Pricing references each vendor's public pricing page in May 2026. Gradle build cache documentation at docs.gradle.org.
Where JVM build minutes go
A typical Spring Boot pipeline running compile, test and package consumes time in this approximate distribution on a Linux 2-core hosted runner without warm caches:
The 50 percent reduction from warm caches is the single biggest CI optimisation a JVM team can make. It costs nothing to enable (the cache action and Gradle build-cache config are both free) and pays back immediately on per-minute platforms.

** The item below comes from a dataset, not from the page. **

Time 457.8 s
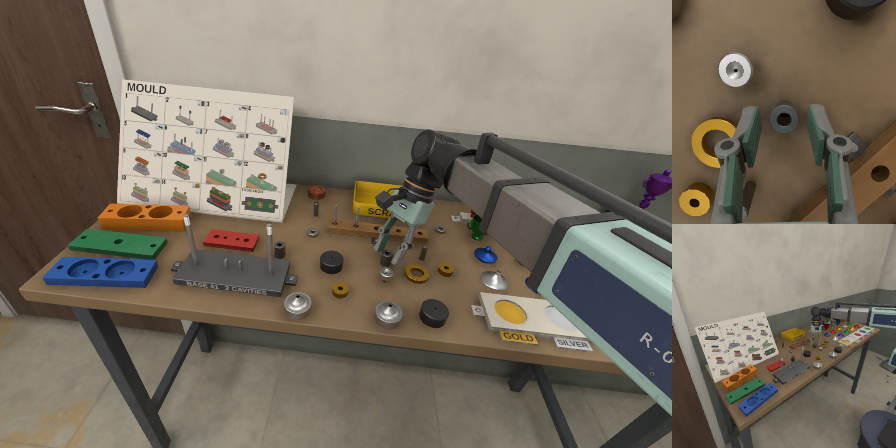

Per-platform monthly cost for a JVM team
Numbers below assume a 15-developer Java team consuming 8,400 monthly Linux build minutes (50 daily builds at 8-minute warm-cache average over 21 working days).
| Platform | Plan | Seats | Compute | Total / mo |
|---|---|---|---|---|
| GitHub Actions | Team | $60 | $54 (5.4K over 3K) | $114 |
| GitLab CI | Premium | $435 | $0 (in 10K free) | $435 |
| TeamCity | Cloud (15 users) | $675 | $0 (in credits) | $675 |
| TeamCity | Server (5 agents) | $0 (license $300 / mo amort.) | $140 (infra) | $440 + admin |
| CircleCI | Performance | $225 | $0 (in 375K credits) | $225 |
| Jenkins | Self-hosted | $0 | $120 (controller + 3 agents) | $120 + admin |
The TeamCity premium, justified
TeamCity Cloud at $675 monthly looks expensive next to GitHub Actions at $114. The premium is real and only makes sense for teams that genuinely benefit from the TeamCity-IntelliJ integration. For a 15-developer Java team where every engineer uses IntelliJ Ultimate (already paying $599 per user per year, $7,485 annually for 15 seats), TeamCity is roughly $8,100 annually adding 8 percent to the total JetBrains spend.

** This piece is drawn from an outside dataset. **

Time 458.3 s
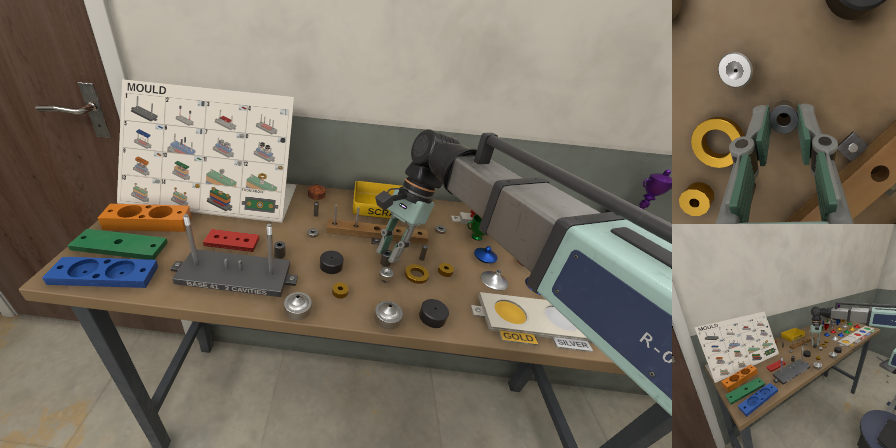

The benefit is the Gradle and Maven first-class support: parallel build distribution across agents, detailed dependency analysis, build configuration that opens directly in IntelliJ for debugging, and Kotlin DSL for pipeline definitions that engineers already know from their build.gradle.kts files. For a team that values uniform tooling across IDE and CI, the premium is justified.

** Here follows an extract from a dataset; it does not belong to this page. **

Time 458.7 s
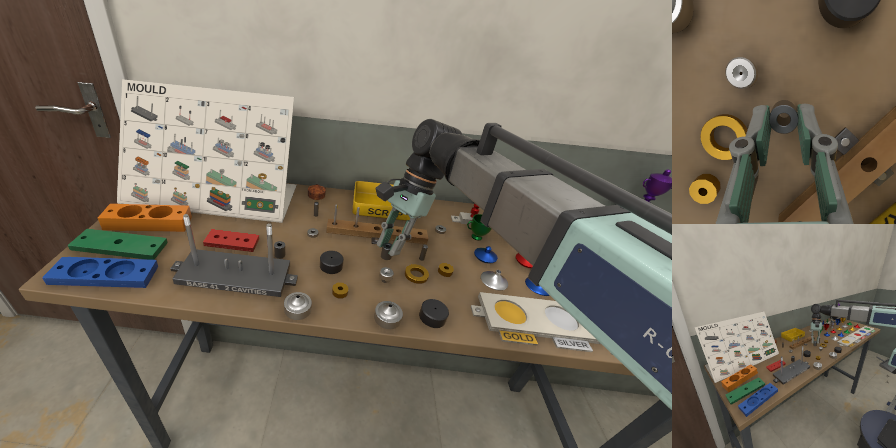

For a team that does not specifically value JetBrains integration, GitHub Actions is meaningfully cheaper at any team size and the JVM-specific advantage TeamCity offers is small. Most Java shops adopting CI/CD greenfield in 2026 land on GitHub Actions or GitLab CI; TeamCity adoption is concentrated in JetBrains-loyal organisations.
Build cache strategies in detail
For Gradle: enable the build cache (org.gradle.caching=true in gradle.properties) and configure a remote build cache backend. Local file backend works for small teams; for distributed teams, an S3-backed cache (via the gradle-build-cache-s3 plugin) lets every CI run benefit from work done by other developers' machines. Configuration cache (org.gradle.configuration-cache=true) saves 10-30 seconds per build but requires plugin compatibility checks.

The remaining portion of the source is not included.